モーツァルトのくだりがありましたが、優しいだけでは忘れられると。そうではなく、音楽などの形は死んでも残っていくと。だから無駄に過ごしたくないんだと。 まあコルムの言ってる意味はわかるんですけどね、極端なんですよ。たしかに時間を無駄にすることって取り返しが効かないですし、そこへの後悔って自分もわりと共感できる方なので言ってることはわかるんですけど、じゃあそれで完全に断つ必要があるのかというとそれはやっぱり極端で、その選択ってまさに悪ではないけど善でもないんですよね。 そのくせ話しかけたら指切り落としてくれてくれてやる、ってのは極端の極みなわけで、それをやったとて音楽に注げなくなるやん、ってのは矛盾してるだけなんですよね。 ただ、まあそれを実行に移す辺り、猟奇的な感じが凄かったですけどね。うん。
一方でパードリックのあの固執する感じも常軌を逸している感はありましたが、とにかく少しずつ怒りが蓄積していく感じの繊細な演技は素晴らしかったですね。特に特徴的なあの眉毛ですよね。コリン・ファレルのノミネートも納得です。 とりあえず人間は孤独と退屈に押し潰されるとこじれてくるのだろうなとは思いました。
正直レビューするために思い返しても本作のテーマって言語化して表現するのって難しいんですよね。それでも一つはっきりしてるのは内戦がメタファーにはなっていて、これはアイルランドが実際に1920年代に内戦状態だったわけなんですが、それがこの島のすぐ対岸では勃発してるのに島には何の影響も出ていないんですよね。 そんな平和な島かと思いきや、ほんの些細なことで亀裂が入り、関係性が崩れてしまう。まさに二人の関係は内戦そのものなんですよね。 理由はどうあれ友好関係は続けられないことを主張するコルム。距離を取ろうと停戦要請するも、その考えが理解できずに拒否するパードリック。
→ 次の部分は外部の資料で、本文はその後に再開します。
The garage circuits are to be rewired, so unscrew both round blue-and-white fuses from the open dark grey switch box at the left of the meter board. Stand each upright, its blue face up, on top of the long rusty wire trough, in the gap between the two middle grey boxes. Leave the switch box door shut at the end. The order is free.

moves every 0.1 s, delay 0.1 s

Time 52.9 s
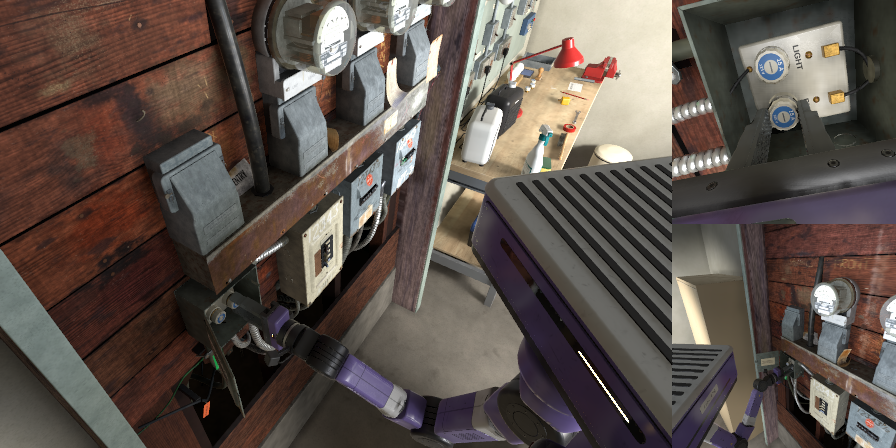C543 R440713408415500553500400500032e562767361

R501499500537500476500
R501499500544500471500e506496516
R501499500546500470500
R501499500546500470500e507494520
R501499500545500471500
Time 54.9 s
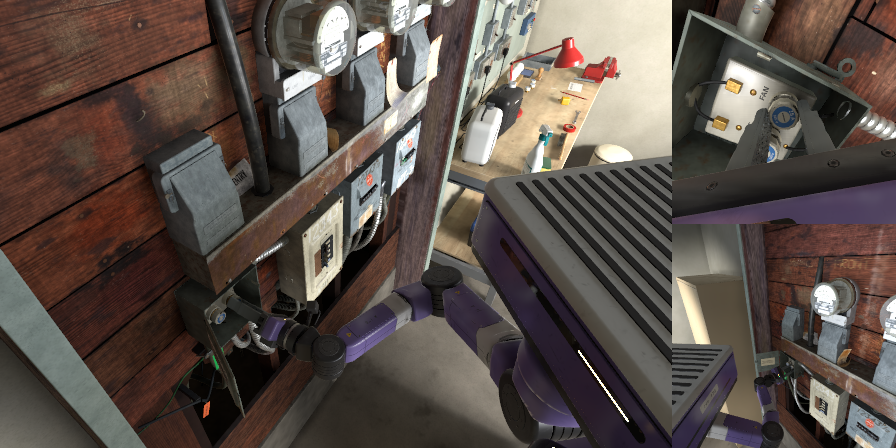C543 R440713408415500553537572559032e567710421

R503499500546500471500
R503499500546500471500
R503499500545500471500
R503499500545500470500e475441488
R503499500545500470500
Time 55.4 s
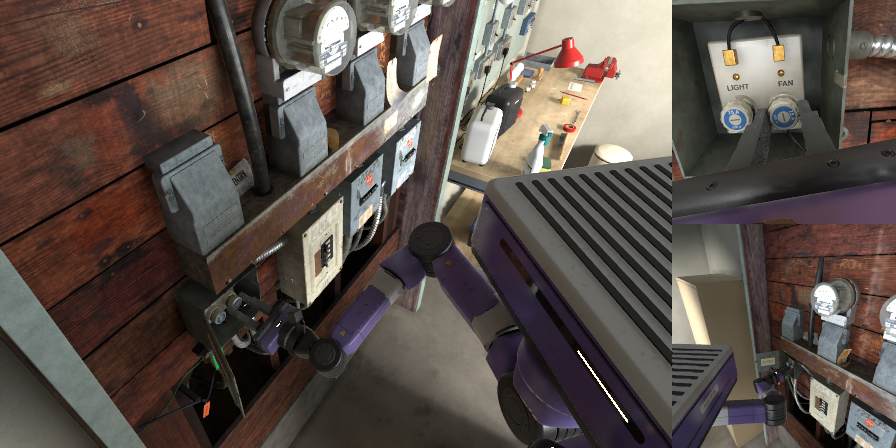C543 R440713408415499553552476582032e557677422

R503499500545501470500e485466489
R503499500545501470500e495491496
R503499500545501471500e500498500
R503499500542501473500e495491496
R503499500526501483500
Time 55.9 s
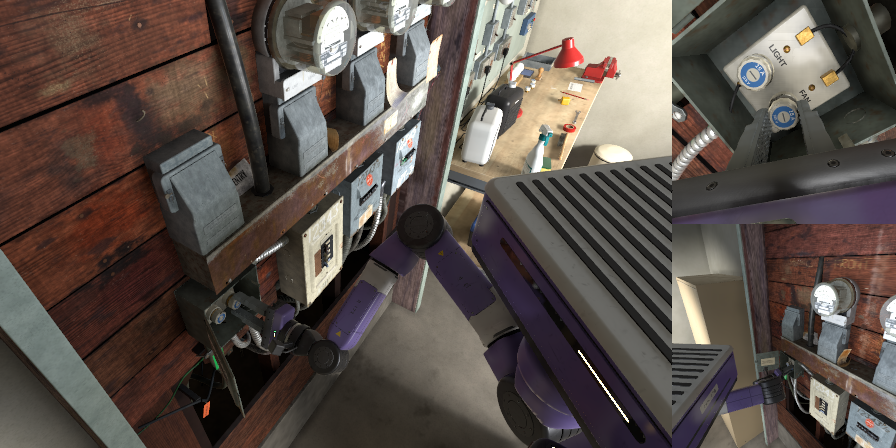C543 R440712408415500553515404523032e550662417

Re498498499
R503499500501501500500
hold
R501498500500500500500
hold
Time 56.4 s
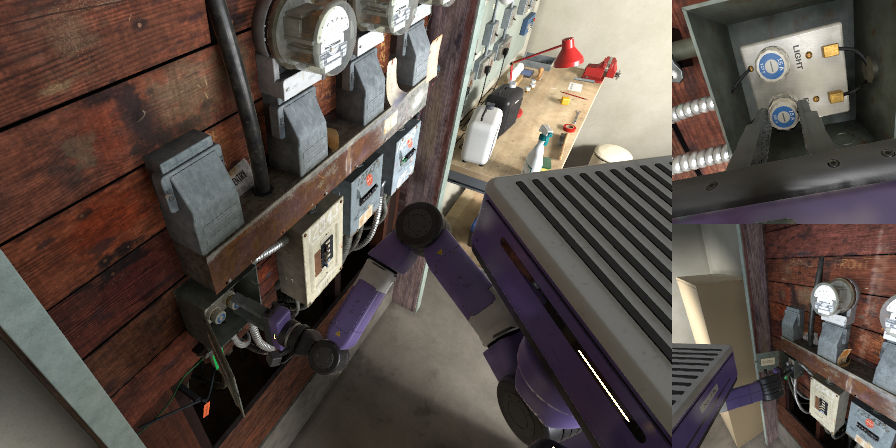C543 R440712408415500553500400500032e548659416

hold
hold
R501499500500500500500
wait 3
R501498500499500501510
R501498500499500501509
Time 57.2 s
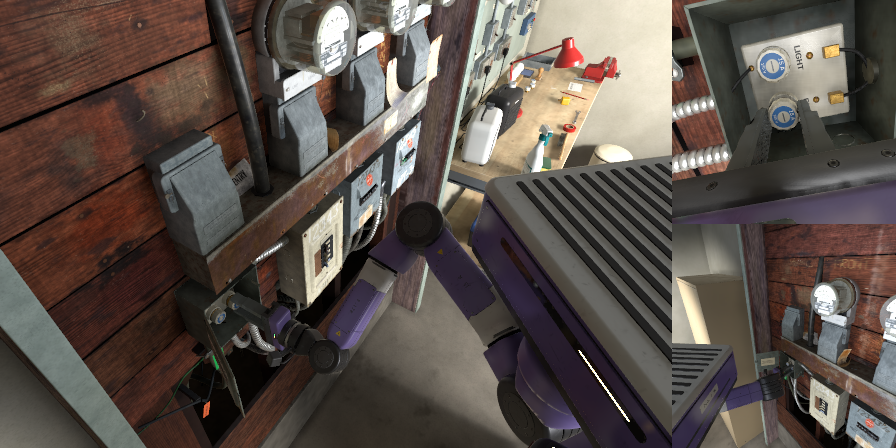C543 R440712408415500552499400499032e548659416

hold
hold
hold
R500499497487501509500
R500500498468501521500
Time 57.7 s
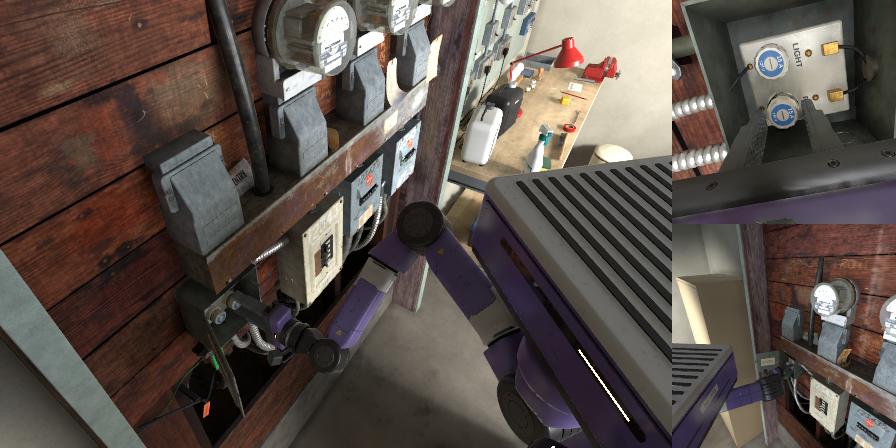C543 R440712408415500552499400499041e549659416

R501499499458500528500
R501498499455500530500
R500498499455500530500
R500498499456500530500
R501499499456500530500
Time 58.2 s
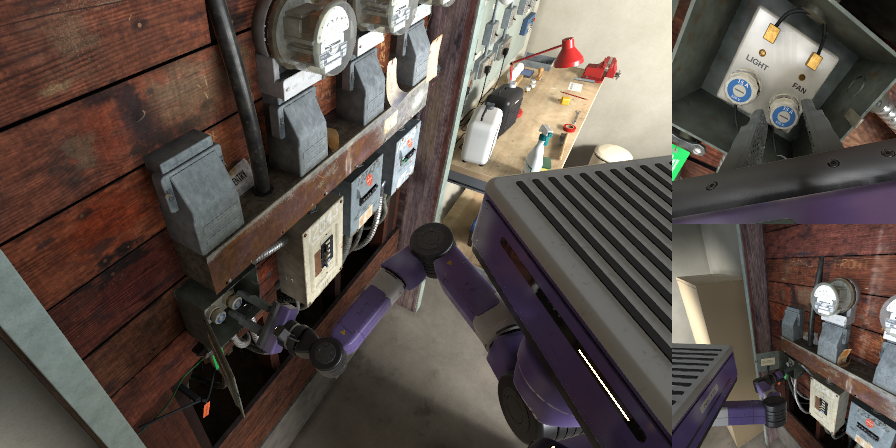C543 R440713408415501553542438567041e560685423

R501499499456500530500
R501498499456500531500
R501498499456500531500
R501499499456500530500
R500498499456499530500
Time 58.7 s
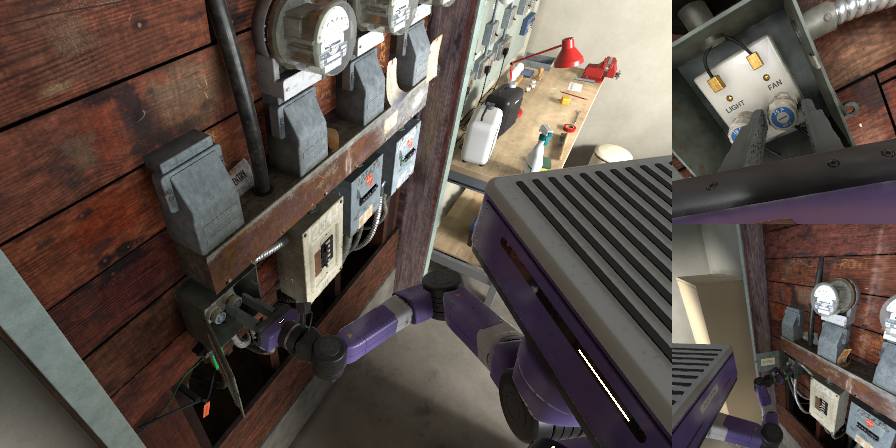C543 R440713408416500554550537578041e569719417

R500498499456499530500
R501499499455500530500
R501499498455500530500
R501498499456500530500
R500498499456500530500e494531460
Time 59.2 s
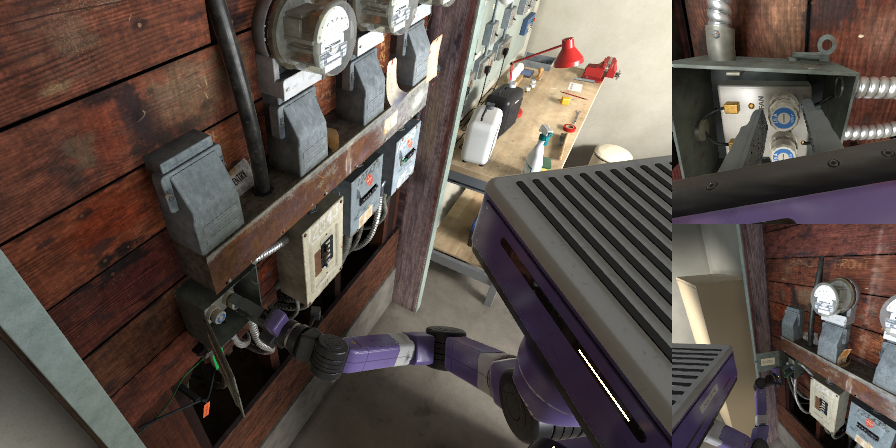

気づくと二人の溝は決定的なものとなり、墓まで続く争いの引き金になってしまう。 コルムの自傷行為宣言は気が狂ってるようにも思えますが、停戦要請をする側として自分の身を削るというのはある意味納得させられました。
前作ではどことなく心地良さの残る余韻を残してくれたマクドナー監督ですが、本作では爽やかに見えて実は重い鉛をぶち込んできましたね。